The number of decimal positions in rounding. Default is 2 (i.e., precission is 0.01).

conf, mat

A confusion matrix (classification table): either an object of a class "table" or a square matrix.

TPR.name

The name of the row with true positive rate (TPR). Default is "<TPR>". It is the same as "<Sensitivity>".

PPV.name

The name of the column with positive predictive value (PPV). Default is "<PPV>".

sort

A way to sort columns and rows of output matrix. Options to sort values in descending order:
FALSE (default) do not sort;
"diagonal" - sort values on diagonal;
"PPV" - sort positive predictive values (PPV);
"TPR" - sort true positive rate (TPR) values.

metric

The metric of overall accuracy. Curently supported values are:
"kappa" (default) to use Cohen's kappa, in table denoted with symbol "k";
"weighted.kappa" to use weighted kappa, (symbol "w");
"meanTPR" Mean of true positive rates of each group (symbol "t");
"meanPPV" Mean of positive predictive values of each group (symbol "v").

Value

A plot of confusion matrix and additional statistics (`ggplot` object).

Author

Vilmantas Gegzna

Examples


# Generate data: Random guess  ============================
 N <- 1000 # number of observations

Prediction <- sample(c("A","B","C","D"), N, replace = TRUE)
Reference  <- sample(c("A", "B","C","D"),N, replace = TRUE)

# This function:
qplot_confusion(Prediction, Reference)


# does the same as:
conf <- table(Prediction,Reference)
qplot_confusion(conf)


# At least 50% of the cases agree =========================
ind <- sample(1:N,round(0.50*N))
Reference[ind] <- Prediction[ind]
conf2 <- table(Prediction,Reference)

qplot_confusion(conf2)


# Most of the cases agree =================================
ind <- sample(1:N,round(N*.80))
Reference[ind] <- Prediction[ind]
conf3 <- table(Prediction,Reference)

qplot_confusion(conf3)


# Proportions =============================================

qplot_confusion(conf3)


# Shades: proportional =====================================

qplot_confusion(conf,shades = "prop",  subTitle = "shades: 'prop', correct by chance")
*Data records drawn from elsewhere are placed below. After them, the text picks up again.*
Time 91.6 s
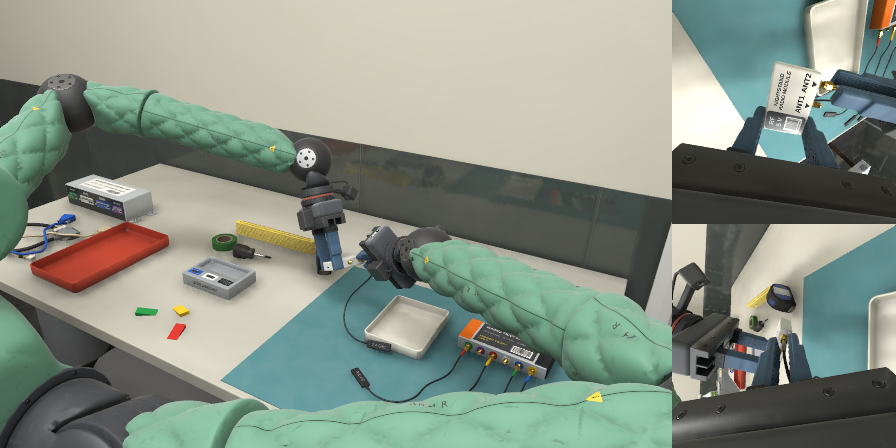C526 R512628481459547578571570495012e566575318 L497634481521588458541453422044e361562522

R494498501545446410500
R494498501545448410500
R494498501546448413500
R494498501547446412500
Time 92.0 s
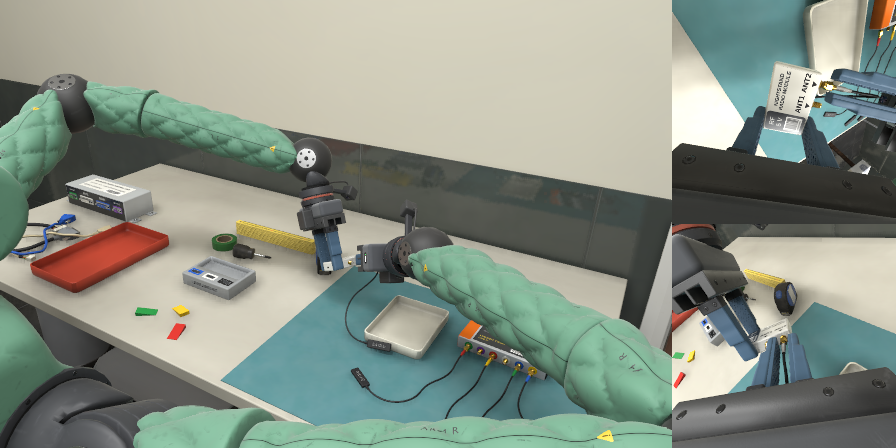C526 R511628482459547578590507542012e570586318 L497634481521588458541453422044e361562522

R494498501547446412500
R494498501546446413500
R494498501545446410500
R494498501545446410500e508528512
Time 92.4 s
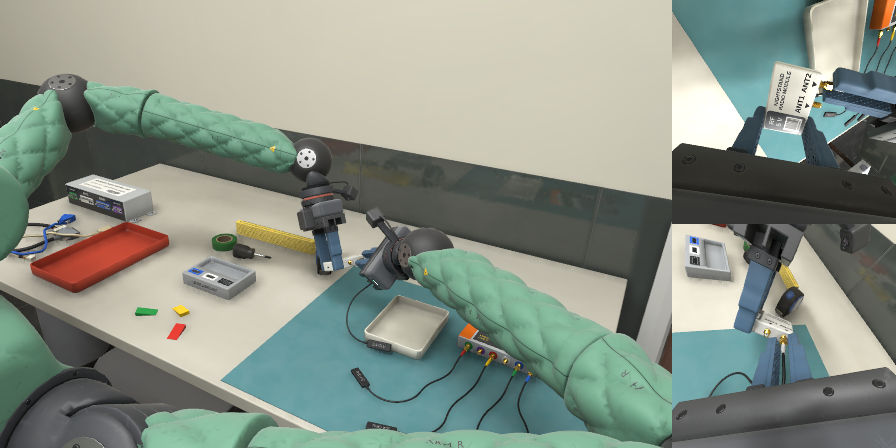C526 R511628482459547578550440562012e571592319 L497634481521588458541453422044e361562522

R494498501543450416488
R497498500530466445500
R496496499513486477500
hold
qplot_confusion(conf,shades = "max",   subTitle = "shades: 'max', correct by chance")


qplot_confusion(conf2,shades = "prop", subTitle = "shades: 'prop', correct >50%")

qplot_confusion(conf2,shades = "max",  subTitle = "shades: 'max', correct >50%")


qplot_confusion(conf3,shades = "prop", subTitle = "shades: 'prop', correct >80%")

qplot_confusion(conf3,shades = "max",  subTitle = "shades: 'max', correct >80%")


# Shades: constant and none ================================

qplot_confusion(conf3,shades = "const",subTitle = "shades: constant")

qplot_confusion(conf3,shades = "none", subTitle = "shades: none")